A new study from Canada has asked if there is an optimal sequence for taking these two drugs. In other words, would taking one first, then the other, extend the time until PSA levels rise? Which is the best order? The team leader was Dr Kim Nguyen Chi from BC Cancer in Vancouver, British Columbia. The results from their study have recently been published in the journal Lancet Oncology.

The Canadian trial was a randomised, phase 2 trial. Men joining the trial knew which drugs they were having (meaning that it wasn’t “blinded”). This trial used a cross-over design. Men in group A took Abiraterone first, then Enzalutamide, once the Abiraterone no longer worked. They were compared to men in group B, who took Enzalutamide first, then Abiraterone. There were 101 men who were randomly assigned into each group.

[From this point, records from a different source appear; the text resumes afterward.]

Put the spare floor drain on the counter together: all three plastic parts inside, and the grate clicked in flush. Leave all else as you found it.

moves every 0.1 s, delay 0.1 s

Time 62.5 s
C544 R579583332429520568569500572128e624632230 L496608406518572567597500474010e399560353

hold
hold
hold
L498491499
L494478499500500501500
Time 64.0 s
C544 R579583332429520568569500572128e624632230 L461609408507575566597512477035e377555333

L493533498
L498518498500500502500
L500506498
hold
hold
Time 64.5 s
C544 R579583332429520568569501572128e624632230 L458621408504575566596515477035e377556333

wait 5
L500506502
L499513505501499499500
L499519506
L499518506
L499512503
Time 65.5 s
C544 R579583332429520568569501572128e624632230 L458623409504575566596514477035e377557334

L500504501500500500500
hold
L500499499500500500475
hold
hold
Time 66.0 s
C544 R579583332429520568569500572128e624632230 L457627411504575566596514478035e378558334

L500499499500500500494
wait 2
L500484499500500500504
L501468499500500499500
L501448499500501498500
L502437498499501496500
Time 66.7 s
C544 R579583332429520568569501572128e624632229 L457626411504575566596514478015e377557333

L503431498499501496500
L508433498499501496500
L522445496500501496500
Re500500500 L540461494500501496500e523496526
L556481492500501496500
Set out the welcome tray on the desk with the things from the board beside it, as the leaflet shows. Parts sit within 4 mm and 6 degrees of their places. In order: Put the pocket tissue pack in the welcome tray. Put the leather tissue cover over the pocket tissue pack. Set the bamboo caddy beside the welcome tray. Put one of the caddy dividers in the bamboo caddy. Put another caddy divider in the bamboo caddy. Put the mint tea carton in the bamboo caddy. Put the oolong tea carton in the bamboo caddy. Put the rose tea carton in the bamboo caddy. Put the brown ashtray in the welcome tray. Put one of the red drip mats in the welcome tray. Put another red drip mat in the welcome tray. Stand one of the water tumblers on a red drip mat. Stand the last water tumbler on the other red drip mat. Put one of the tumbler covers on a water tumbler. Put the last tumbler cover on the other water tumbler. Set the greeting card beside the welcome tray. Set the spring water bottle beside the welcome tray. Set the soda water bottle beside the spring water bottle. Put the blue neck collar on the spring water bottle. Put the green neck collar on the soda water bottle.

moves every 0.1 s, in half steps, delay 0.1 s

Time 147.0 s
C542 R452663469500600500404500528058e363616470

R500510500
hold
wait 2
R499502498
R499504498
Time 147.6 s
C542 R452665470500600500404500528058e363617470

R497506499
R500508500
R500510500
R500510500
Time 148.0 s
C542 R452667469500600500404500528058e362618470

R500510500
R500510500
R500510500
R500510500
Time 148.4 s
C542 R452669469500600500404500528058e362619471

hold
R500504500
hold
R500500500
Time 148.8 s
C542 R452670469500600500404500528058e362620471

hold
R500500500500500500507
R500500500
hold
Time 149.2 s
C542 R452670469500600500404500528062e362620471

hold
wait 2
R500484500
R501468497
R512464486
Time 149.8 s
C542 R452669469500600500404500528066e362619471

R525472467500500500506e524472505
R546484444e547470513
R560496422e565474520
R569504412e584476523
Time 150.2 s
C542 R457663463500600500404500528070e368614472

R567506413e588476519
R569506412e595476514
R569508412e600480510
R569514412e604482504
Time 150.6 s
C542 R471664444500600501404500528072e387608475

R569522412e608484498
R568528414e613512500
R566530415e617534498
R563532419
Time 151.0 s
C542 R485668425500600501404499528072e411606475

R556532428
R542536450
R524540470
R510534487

Men joining this trial had metastatic castration resistant prostate cancer. Their disease had spread to distant sites and their PSA levels were risking despite hormone therapy. Most had tumours in their bones and a some had tumours in their lungs or liver. Most of these men had not been treated with chemotherapy.

Results for group A were better than for group B. In other words, men having Abiraterone first then Enzalutamide second had better outcomes. It was an average of 19.3 months before their PSA rose, compared to 15.2 months for men having Abiraterone second.

Enzalutamide worked for some men when taken second, but Abiraterone rarely did so. 36% of the men having Enzalutamide second saw their PSA decline. But only 4% of men taking Abiraterone second had a decline in their PSA levels. The researchers predict that the better outcomes for group A are due to Enzalutamide working after Abiraterone, whereas Abiraterone does not seem to help when used second.

As expected, most of the men suffered from treatment side effects. Common serious side effects were high blood pressure and fatigue. Fortunately, the proportion of men experiencing serious side effects in group A was no higher than in group B. In group A (Enzalutamide second), 15% of men suffered from some type of serious side effect, compared to 20% in group B (Abiraterone second).

What does this mean for Australian men with advanced prostate cancer?

This trial provides evidence that the optimal order of the two drugs is to take Abiraterone first then Enzalutamide. However, there are some limitations to the results. This is not a phase 3 trial, so the number of participants was relatively small. Survival times were not measured, just the time until PSA levels rose. So the level of evidence is not necessarily enough to change clinical guidelines.

Your doctors can help you decide which one of these drugs to take. There are some differences in the expected side effects and reasons why one may be more suitable than another. For example, Abiraterone may be a better option than Enzalutamide for men who have had falls or seizures. Alternatively, Enzalutamide might be better than Abiraterone for men whose tumours have spread to their liver or lungs. There are numerous health issues that will be taken into account by doctors before making a recommendation on which drug to start.